Miami, 5 dez (EFE) - A América Latina se ressentirá da crise financeira internacional, mas alguns países estão mais bem preparados para enfrentá-la por contar com políticas fiscais eficientes e um adequado gasto público, disseram hoje analistas. Ana Guevara, diretora-executiva de turno do Banco Mundial (BM), afirmou que a região pode enfrentar melhor a tempestade, pois alguns Governos introduziram medidas para diminuir o impacto da crise. Mas nem todos os Governos estão na mesma situação. Os países que terão um melhor desempenho são aqueles que implementaram políticas fiscais (responsáveis), ressaltou a funcionária.

EFE |

Guevara e analistas econômicos analisaram em Miami o panorama da região para 2009 no 5º Fórum Anual de Previsões Impactos da Crise Financeira Global em 2009, organizado pelo Conselho das Américas.

A funcionária considerou que, desta vez, a crise econômica na região não tem origem estritamente na má gestão governamental.

Após seu pronunciamento, ela informou que o BM destinará US$ 24,7 bilhões como fundos creditícios para encarar a crise global, dos quais US$ 6,4 bilhões serão destinados à América Latina e ao Caribe.

Douglas Smith, chefe econômico para a região do Standard Chartered Bank, destacou que há uma década era improvável pensar que, a níveis macroeconômicos, a região poderia encarar com melhores expectativas uma crise desta dimensão.
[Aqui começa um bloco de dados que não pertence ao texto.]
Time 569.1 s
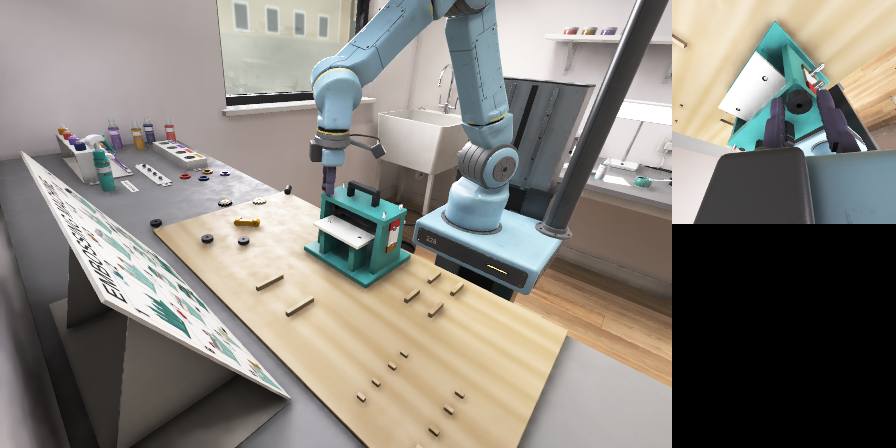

Ele mostrou ceticismo com que os Estados Unidos, apesar da recessão vivida atualmente, estejam a caminho de sofrer uma "grande depressão financeira".

O diretor para a América Latina da empresa Kroll, John Price, previu que, como conseqüência da crise, o investimento estrangeiro direto diminuirá na região, mas os investidores regionais preencherão esse vazio.

Quanto a como os países enfrentarão a crise, Price coincidiu em afirmar que o desafio seria diferente entre as nações que implementaram e mantiveram políticas fiscais responsáveis daquelas Administrações que desperdiçaram os recursos do erário.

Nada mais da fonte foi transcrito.